Effectiveness of zero tolerance policies
After much of the violence and deaths at school campuses across the nation, school boards began enacting zero tolerance policies for things such as weapons on school grounds. While this sounds reasonable on its surface, it has become an escape for teachers and administrators allowing them to not make a tough decision. They simply point to the policy and apply a one-size-fits-all brand of justice.
While everyone should be treated fairly, that does not mean that every student accused of bringing a weapon to school deserves to be punished equally.
Take a recent case in Georgia where two girls were suspended for 10 days because of a butter knife. The even more amazing thing is they didn’t even bring the butter knife to school.
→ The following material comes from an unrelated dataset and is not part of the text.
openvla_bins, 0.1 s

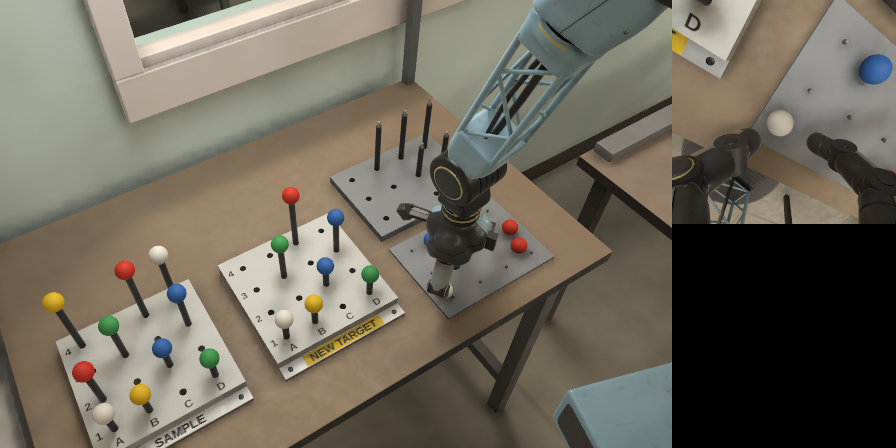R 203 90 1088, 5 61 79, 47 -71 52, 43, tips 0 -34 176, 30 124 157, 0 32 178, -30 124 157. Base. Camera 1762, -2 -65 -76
The two girls, Ashley Pickens and Candace Grier, brought a cake to school to celebrate their impending graduation. Knowing that they could not bring a knife on campus, the two honor roll students decided to bring the cake without a knife and look for something to cut it with at school.
They found something similar to a butter knife in the school’s band room. After the cake was cut, the girls cleaned off the knife and went to put it back in the band room where they found it. The band room was locked so the girls had to put the knife in their backpack.
The news report said that teachers saw the two girls with the knife while they were waiting on a ride home. Hopefully, the teachers went and tackled these dangerous fugitives or at least called 911 to have the police come and handcuff them.
Unfortunately, this is a common occurance. At least once a year, we hear a case of good student who is expelled because of something similar.
A Pennsylvania editorial last month contains several cases of the lunacy that zero tolerance policies bring about.
In 1999, A 10-year-old student in California was expelled when she turned in the small cutting knife her mother had placed in her lunchbox to cut her apple.
In Louisiana, a second-grader was expelled for bringing her grandfather’s gold-plated pocket watch to school because the watch had a tiny knife attached.
And three years ago, an 18-year-old National Merit Scholar in Fort Myers, Fla., was suspended and charged with a felony count of possessing a weapon when a kitchen knife was found on the floor of her car while she was in class.
School officials should use the common sense God, well He’s not allowed either, but they can still use common sense to determine that a honor student with a butter knife found in the band room is not the same threat as a troublemaker bringing a loaded gun to school threatening people.
They are paid to make decisions like these, not to pawn them off on unfair abritrary rules.